Other panel members are linked to professional associations that are part of a larger coalition called the Federation of American Societies for Experimental Biology, which is actively trying to prevent a ban on all types of cloning. Panel member Brigid Hogan, for example, served until July 22 as president of the Society for Developmental Biology, which is a member of the FASEB coalition. FASEB lobbied for federal funding of research on stem cells taken from human embryos. The society was instrumental in pushing the federation to advocate a ban on only birth-cloning. Panel members Robert Jaffe and Judith Hall are also officers in two additional societies that are affiliates of FASEB. Another NAS official overseeing the study, Maxine Singer, serves on the public policy panel of the American Society for Cell Biology, which also advocates a birth-only cloning ban. Singer is director of Perlegen Sciences Inc., a genomics company.
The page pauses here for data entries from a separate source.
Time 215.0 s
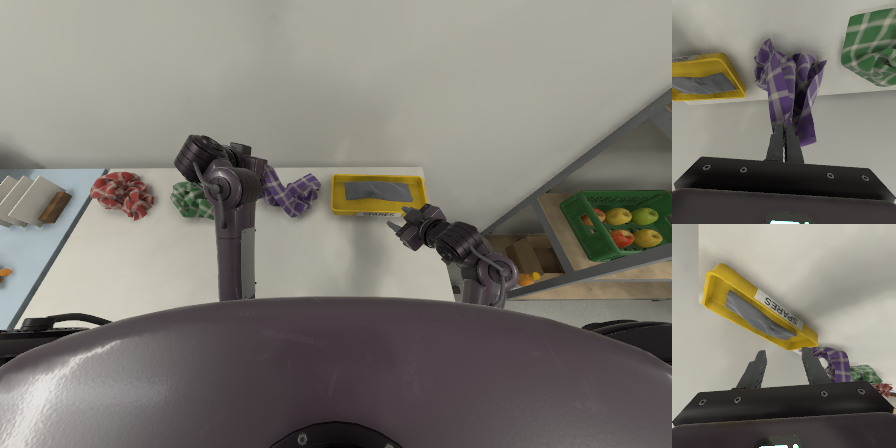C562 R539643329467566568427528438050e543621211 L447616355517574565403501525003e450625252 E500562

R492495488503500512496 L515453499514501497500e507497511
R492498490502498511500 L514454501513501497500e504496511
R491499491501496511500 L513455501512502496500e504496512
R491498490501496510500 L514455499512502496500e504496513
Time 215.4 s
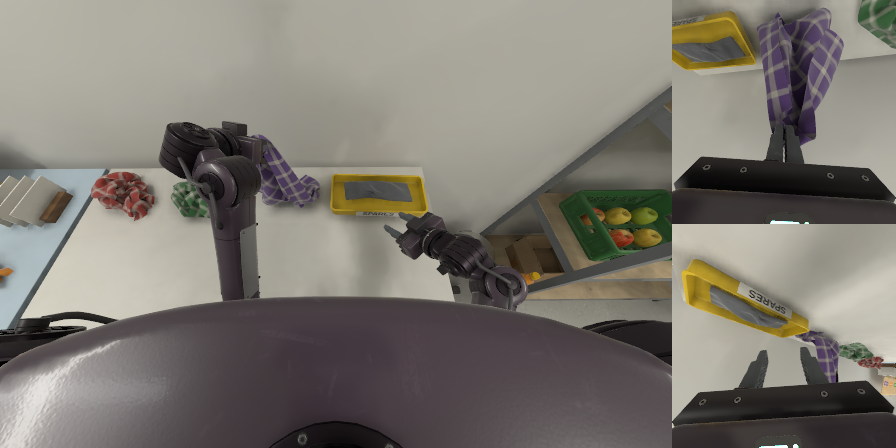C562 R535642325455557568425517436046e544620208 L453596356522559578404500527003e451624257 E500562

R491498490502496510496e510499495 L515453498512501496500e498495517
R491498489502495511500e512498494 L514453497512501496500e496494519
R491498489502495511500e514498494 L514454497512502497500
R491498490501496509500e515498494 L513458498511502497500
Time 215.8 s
If President Bush were to sign a bill that outlaws federal funding for all cloning, NIH would see its funds for cloning-dependent research into stem cells or genomics severely limited. Research would be greatly affected, partly because so many researchers are reliant on NIH funding. For example, five of the panel's members-Donahoe, Hogan, Jaffe, Weissman, and Edward McCabe-have received a total of 258 NIH grants since 1990.

Many of the ties that the NAS panel members have to companies, professional institutions, and NIH funds were absent from their short biographies posted at the NAS Web site.

For example, Galas cited his past ties to Chiroscience and Darwin Molecular, but he did not mention his affiliation with Blue Heron. At the NAS site (www.nationalacademies.org), there is no mention of Exelixis, founded by Rubin. Hogan, Hall, and Jaffe did not cite their roles in the professional societies, nor did they cite their links to FASEB.

Panel members are required to submit a full disclosure form, said Colglazier, of NAS. But "it is up to our discretion to decide what we put in the bios" released by the NAS, he said. Panel members, at their first meeting, do explain themselves to each other, disclosing any related work, Colglazier said.

Several of the panel members denied any conflict of interest, or said that it is manageable by proper disclosure. Moreover, said Rubin, all panel members have some link to industry and to sources of funds. "There are no people who are scientifically competent ... who don't have company connections or NIH funding. Money has to come from somewhere."

But when the panel's final report is released, said Colglazier, "we are going to look again at [NAS-provided biographies] to explain to the reader where these people are coming from."